AT SIX FORTY-FIVE THAT EVENING
, Trudy closes and locks the front door of her small house and stands for a moment appreciating the six-foot-tall, meticulously crafted cedar fence along her property line. It is almost finished. And then, as she diagonally crosses Lima Street, she is surprised to see Fred Murakami waiting patiently on the sidewalk in front of his house.
“I thought I would go with you,” he says when she nears.
She shrugs. “It’s a public meeting.”
The two small people fall into step beside each other, their strides matched effortlessly, a serendipity Trudy isn’t used to. At six foot three, Brian was over a foot taller than she, and his legs seemed to take up most of that difference. When they walked anywhere together she had to hurry quite a bit and he had to consciously slow down.
“The fence is coming along,” Trudy says as they reach the end of their block and cross the street.
“Yes. Almost finished now.”
“I feel better—not seeing them.”
He knows she means the Doyles, but particularly the giant rodent as he now thinks of the father.
“Ah, that’s good then, isn’t it? The fence will serve its purpose.”
“Exactly!” Trudy is cheered that Fred immediately understands what she means.
WHEN THEY REACH THE
Sierra Villa Elementary School auditorium, Fred opens the heavy door for Trudy and they are presented with a room crowded with residents. Someone has set up two long tables, end to end, at the front of the room, below the stage, with a microphone and a name card identifying each of the five city council members, one at each seat. The burgundy upholstered seats, bolted to the floor and worn from generations of proud parents watching their children’s plays and graduations, are split into two sections by a narrow aisle. It is there that a podium with a microphone attached to the lip has been placed for residents’ comments.
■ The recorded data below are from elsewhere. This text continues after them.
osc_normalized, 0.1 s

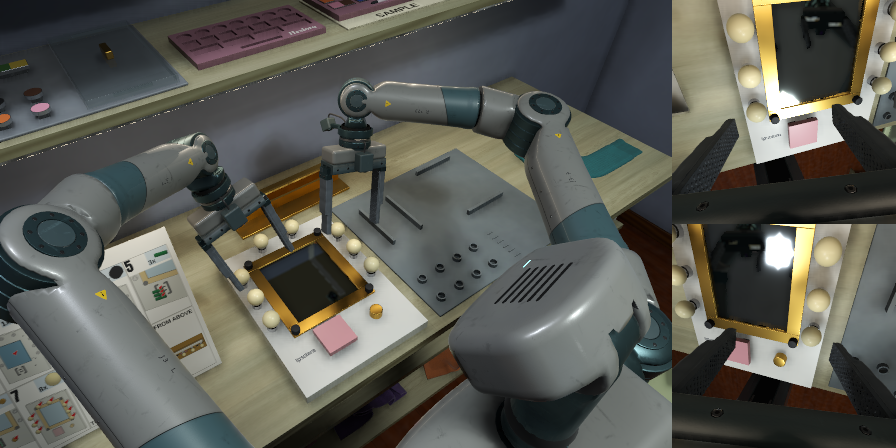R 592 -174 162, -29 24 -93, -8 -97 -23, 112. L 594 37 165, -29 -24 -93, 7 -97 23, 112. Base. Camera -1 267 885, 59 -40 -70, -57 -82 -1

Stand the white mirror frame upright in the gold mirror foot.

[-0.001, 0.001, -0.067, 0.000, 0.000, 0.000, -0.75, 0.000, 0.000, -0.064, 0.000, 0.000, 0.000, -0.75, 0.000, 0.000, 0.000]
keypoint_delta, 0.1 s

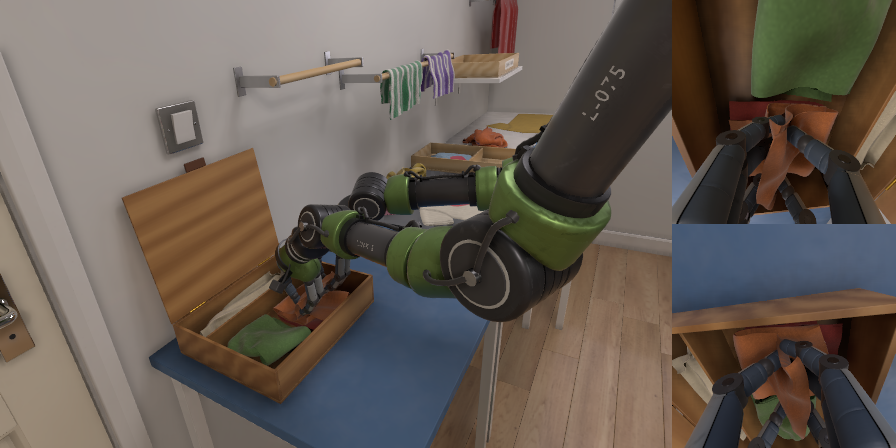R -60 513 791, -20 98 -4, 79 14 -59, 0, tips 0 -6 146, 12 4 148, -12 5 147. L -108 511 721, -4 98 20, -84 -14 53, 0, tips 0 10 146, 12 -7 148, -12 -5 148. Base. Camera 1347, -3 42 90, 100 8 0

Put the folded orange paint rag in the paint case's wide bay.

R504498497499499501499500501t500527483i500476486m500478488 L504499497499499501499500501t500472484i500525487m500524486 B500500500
People are milling about, talking to each other, yelling across the rows of seats to neighbors they haven’t seen in a while. Children are darting up and down the aisle and across the stage. The hubbub of so many voices bounces off the walls.
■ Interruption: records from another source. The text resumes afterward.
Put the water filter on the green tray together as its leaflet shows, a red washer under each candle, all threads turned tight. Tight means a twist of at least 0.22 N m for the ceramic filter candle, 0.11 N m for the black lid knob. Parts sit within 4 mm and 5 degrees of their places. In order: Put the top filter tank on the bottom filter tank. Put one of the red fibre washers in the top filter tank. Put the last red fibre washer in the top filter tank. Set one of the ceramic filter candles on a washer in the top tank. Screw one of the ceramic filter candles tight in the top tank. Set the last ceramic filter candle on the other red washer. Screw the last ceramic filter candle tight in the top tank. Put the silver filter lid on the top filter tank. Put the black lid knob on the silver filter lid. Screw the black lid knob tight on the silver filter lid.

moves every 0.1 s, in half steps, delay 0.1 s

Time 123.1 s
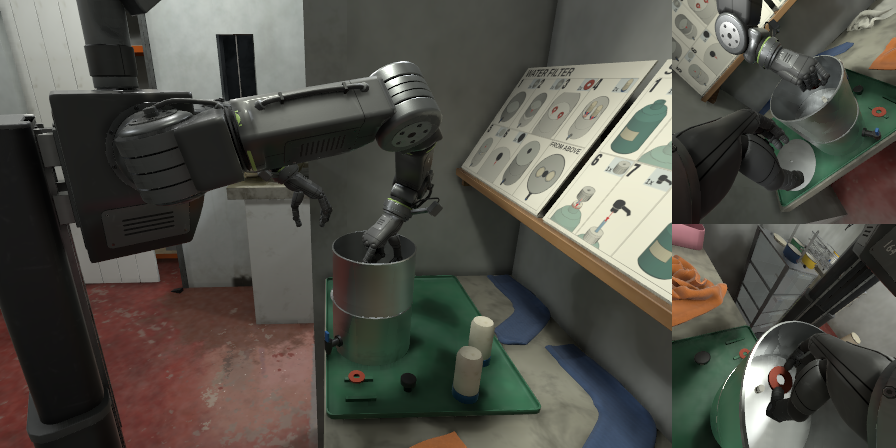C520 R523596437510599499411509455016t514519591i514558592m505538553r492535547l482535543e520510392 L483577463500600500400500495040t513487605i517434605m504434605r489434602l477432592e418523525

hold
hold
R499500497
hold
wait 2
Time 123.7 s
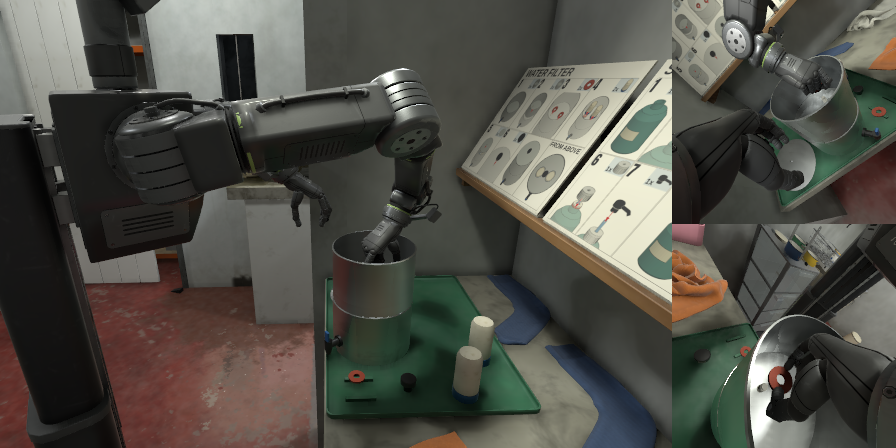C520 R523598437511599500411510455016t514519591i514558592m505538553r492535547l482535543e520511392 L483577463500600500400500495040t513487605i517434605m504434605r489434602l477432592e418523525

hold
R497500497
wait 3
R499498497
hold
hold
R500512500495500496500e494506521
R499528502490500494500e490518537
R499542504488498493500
Trudy is taken aback. “Is it always like this?” she asks Fred.
He shakes his head. He has no idea. He’s never been to one of these meetings in his life. He hates crowds—they make him feel small and mean and anxious—but he’s there tonight because Trudy is presenting the petition.
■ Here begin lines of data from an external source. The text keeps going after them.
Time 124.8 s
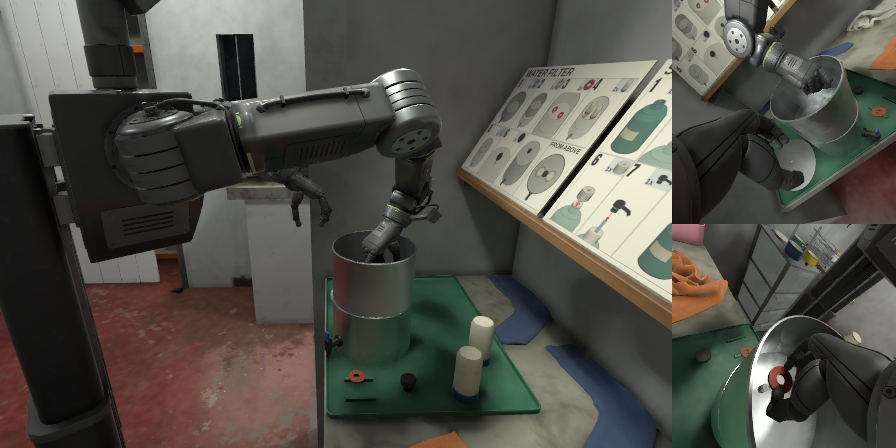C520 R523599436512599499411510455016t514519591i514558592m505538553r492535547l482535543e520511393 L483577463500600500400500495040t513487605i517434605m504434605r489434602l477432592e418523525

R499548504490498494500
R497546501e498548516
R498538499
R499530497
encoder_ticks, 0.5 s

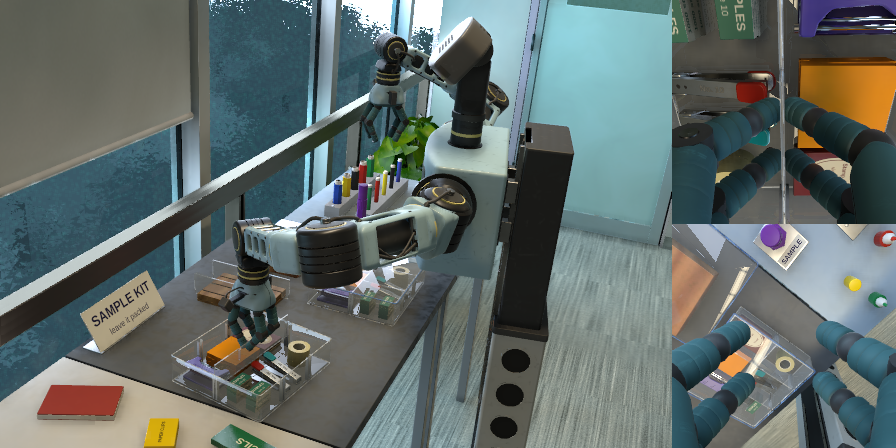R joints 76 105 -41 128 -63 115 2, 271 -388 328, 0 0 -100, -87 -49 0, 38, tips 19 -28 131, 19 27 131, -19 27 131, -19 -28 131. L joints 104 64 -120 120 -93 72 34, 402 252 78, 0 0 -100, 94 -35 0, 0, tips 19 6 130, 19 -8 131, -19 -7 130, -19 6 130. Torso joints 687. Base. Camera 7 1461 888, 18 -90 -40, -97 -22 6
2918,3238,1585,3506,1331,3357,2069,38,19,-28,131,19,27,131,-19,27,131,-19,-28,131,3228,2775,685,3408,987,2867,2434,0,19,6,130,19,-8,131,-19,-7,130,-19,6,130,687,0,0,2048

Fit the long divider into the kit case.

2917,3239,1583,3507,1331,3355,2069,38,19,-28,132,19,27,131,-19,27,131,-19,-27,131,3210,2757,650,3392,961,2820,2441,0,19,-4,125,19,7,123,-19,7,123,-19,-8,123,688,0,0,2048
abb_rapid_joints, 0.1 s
They take seats close to the front and on the aisle so that Trudy can easily reach the podium microphone to present her signed petition pages. But first they have to wait through the reading of last month’s minutes and discussion of new business: whether the bike lane should be extended along Foothill Boulevard, whether a building permit should be granted to turn the empty Southern
California Credit Union building into a homeless shelter. There is vigorous debate on both sides of the issues, taking up the better part of an hour.